Gassers often feature an odd stance with a high front end. This isn't a fashion choice, unlike the similar-looking Carolina squat, which is one of the car mods that we think should be banned immediately. Instead, the high front ends of Gassers were functional. The full reason for this involves an annoying amount of complicated physics, but the short answer is that it helped to push the car's center of gravity higher and further back, making it more likely to pop a wheelie. This puts more weight on the rear slicks for better traction at launch.

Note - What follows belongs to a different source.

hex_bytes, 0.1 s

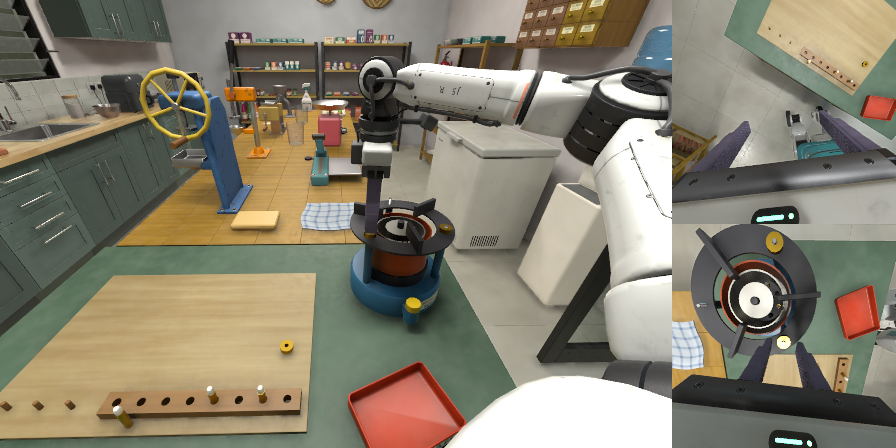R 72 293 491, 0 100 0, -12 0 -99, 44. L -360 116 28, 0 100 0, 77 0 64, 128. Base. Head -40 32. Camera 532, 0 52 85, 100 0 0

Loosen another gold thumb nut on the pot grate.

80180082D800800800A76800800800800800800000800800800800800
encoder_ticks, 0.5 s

Gassers could be blisteringly fast, especially considering the improvisational and home-built nature of many of the cars. They frequently ran quarter-miles in not much more than nine seconds, hitting 150 mph. Drag racing fans would convert their cars to the Gasser look, raising the front suspension, deleting "unnecessary" bodywork like bumpers, and often adding scoops protruding through the hood, although the latter wasn't generally seen on the track. Nowadays, nearly any lightweight car can be a Gasser, including Corvettes and Mustangs.
Pro Street
At first glance, the Pro Street category of hot rodding seems to have been born from dragstrips, just like Gassers, but in this case, it's more aspirational since these cars never competed professionally. Instead, they emulate the aesthetics of the Pro Stock class of drag racing from the 1970s. It's not that these cars aren't fast, but since they're pretty impractical for regular street driving, they generally leave the garage only to attend car shows.

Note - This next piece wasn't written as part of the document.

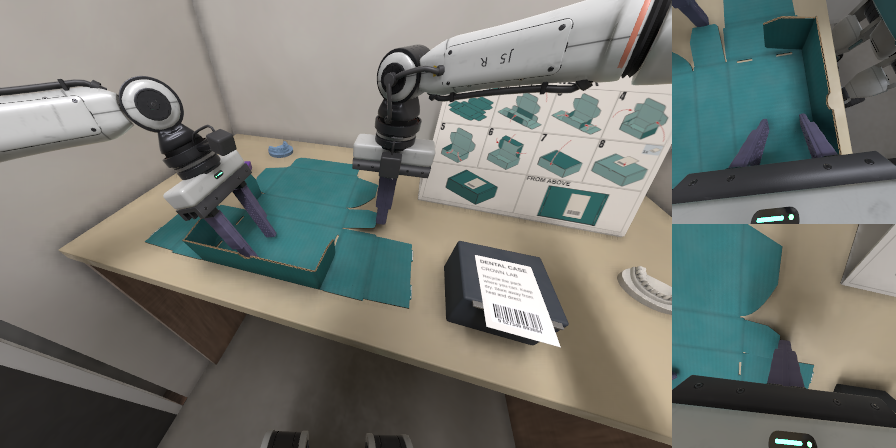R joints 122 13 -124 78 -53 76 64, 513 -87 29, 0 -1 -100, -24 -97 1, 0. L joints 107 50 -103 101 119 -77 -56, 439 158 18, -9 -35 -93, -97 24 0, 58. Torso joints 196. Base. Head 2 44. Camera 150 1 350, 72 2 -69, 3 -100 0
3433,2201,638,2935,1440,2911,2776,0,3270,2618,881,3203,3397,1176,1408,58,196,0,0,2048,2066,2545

Not that there's anything wrong with that! Many of these are gorgeous machines, with drag racing rear suspensions, massive rear tires, eye-catching paint jobs, and superchargers towering up through the hoods. Many of them even take the drag-racing look so far that they feature roll cages, wheelie bars, and parachutes.
Nearly any car can be converted to a Pro Street hot rod if the builder is imaginative enough. One famous Pro Street machine is a 1982 Pontiac J2000 converted by Rick Dobbertin, proving that a car need hardly be born with high-performance genes to be genetically engineered into a spectacular monster –- in this case, a monster with 33x23x15 rear tires and a 350 small-block with dual turbos and dual superchargers.
Deuce
"Revved up like a deuce, another runner in the night, blinded by the light." These lines, from Manfred Mann's Earth Band's version of Bruce Springsteen's "Blinded by the Light," have baffled generations of non-car fans. Well, we're here to tell everyone who doesn't already know this: a "deuce" is a hot rod — apparently, one whose headlights are blinding a jogger.

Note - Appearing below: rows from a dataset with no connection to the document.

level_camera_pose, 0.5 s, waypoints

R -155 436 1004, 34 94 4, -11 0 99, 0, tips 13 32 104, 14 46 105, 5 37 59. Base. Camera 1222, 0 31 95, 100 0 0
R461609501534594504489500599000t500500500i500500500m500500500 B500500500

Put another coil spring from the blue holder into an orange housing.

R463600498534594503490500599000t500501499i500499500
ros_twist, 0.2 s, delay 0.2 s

There are two meanings for "deuce" in the hot-rodding world: a 1932 Ford or a two-barrel carb. For our purposes here, it's a Ford. The '32 Ford became an iconic hot rod thanks to a number of mechanical, structural, and aesthetic factors. For instance, its steel-reinforced body was vastly more durable than most earlier car bodies, which were framed with wood and covered with metal panels. This meant the Ford survived long enough for hot rodders to get older ones cheap, and they could handle the stresses of high-performance driving.
The '32 Ford also came available with the Flathead V8, an engine that was produced in sufficient volume for hot rodders to get used ones cheaply a few years down the line. After World War II, Chevy small-block V8s became a common engine choice for Deuces. Both roadster and coupe versions of the Deuce could be made into hot rods, with the unexpected aesthetic benefit that removing the fenders and running boards created a sleek and aggressive look, thanks to the core body's clean lines.